On the other hand, he explained, “The greater the holiness of the cardinals and the more they cooperate with God’s grace, the more the Holy Spirit can guide their decisions. … We hope that the cardinals approach the great task of electing a pope with goodwill, actively seeking what is best for the whole Church and not simply for any particular faction.”
Still, since the Holy Spirit cannot make a mistake, how should we view the poor choices that have been made in the past?
“God’s providence works for the good of the Church through all things,” Staudt explained. “When the clergy and laity of the Church are holy, God’s providential plans unfold more readily, but, when the opposite is true, God allows difficulties to purify the Church and bring about renewal.”
The Role of Discernment
Capuchin Father Thomas Weinandy, a former member of the Vatican’s International Theological Commission who also taught at Oxford University in England for many years, told the Register that obviously the Holy Spirit does have a role to play in the picking of the new pope in the conclave via discernment.
“He wants to enlighten the hearts and the minds of the cardinals who are voting to who is the best candidate. But obviously, he’s inspiring human beings,” he said.
“In one sense, he’s not dictating to them, but helping them to discern who has the best qualifications at the time of the conclave, what would be needed in a pontiff at this time,” Father Weinandy added. “Does he have one particular candidate in mind? That I don’t know. One would presume that there would be a number of cardinals who would be excellent candidates. So it’s a combination of the Holy Spirit enlightening the cardinals, but also the cardinals using their own reason and judging the qualifications of the cardinals and the needs of the Church at the time that the pope is chosen.”
Yet the Holy Spirit does not interfere with free will, he emphasized.

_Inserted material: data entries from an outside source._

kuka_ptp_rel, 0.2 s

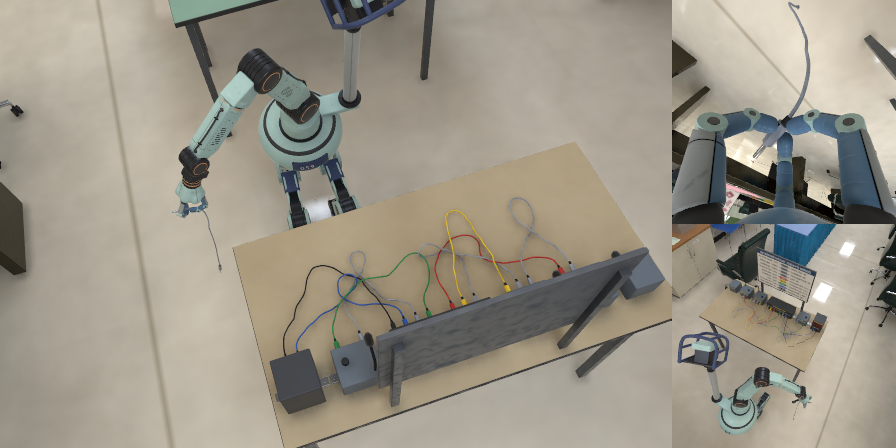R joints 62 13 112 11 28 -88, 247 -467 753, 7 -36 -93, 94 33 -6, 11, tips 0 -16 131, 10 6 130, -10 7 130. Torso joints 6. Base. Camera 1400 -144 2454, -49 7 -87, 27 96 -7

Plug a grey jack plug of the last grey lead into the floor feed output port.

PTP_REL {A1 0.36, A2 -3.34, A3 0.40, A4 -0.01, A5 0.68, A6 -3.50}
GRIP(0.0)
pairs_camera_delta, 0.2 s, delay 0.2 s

“He might enlighten the cardinal’s conscience, so that the cardinal freely chooses who he thinks would be the best candidate for being pope. Hopefully what comes out in the end, after the votes are cast and the pope is chosen, is someone that the Holy Spirit was obviously involved in.”
Father Weinandy explained how, every time a ballot is cast, the cardinal holds his ballot up with his right hand and “swears before God that, in his mind, the person he’s voting for is [the best candidate] the one who should be pope.”
“It’s sort of to get out of any politics or prejudice or interfering with what the Holy Spirit might want to accomplish,” he added.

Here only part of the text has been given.